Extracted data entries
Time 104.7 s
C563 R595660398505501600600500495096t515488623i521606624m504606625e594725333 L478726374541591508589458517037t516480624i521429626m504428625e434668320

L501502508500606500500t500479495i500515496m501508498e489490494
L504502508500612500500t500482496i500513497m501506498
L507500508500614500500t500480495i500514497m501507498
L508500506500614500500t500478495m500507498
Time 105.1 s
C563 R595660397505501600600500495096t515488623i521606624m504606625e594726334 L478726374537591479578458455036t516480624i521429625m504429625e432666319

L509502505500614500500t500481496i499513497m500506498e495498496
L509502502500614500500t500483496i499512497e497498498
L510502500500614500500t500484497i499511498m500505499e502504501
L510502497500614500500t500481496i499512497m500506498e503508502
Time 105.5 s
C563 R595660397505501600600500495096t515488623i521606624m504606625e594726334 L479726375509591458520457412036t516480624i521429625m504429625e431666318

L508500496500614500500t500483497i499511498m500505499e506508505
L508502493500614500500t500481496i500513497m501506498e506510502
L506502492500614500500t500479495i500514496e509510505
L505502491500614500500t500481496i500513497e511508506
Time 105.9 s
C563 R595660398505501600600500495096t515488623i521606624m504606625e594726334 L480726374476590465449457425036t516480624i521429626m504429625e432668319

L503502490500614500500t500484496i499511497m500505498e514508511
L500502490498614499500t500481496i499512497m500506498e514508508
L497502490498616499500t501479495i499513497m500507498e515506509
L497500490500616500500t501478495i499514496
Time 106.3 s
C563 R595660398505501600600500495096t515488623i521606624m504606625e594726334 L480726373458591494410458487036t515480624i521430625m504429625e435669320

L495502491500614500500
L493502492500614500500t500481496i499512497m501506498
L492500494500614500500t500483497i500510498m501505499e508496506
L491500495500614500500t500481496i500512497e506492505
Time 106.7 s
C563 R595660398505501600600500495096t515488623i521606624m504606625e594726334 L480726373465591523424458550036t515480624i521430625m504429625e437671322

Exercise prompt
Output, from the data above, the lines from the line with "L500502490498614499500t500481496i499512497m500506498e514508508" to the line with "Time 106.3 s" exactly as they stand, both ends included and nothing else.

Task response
L500502490498614499500t500481496i499512497m500506498e514508508
L497502490498616499500t501479495i499513497m500507498e515506509
L497500490500616500500t501478495i499514496
Time 106.3 s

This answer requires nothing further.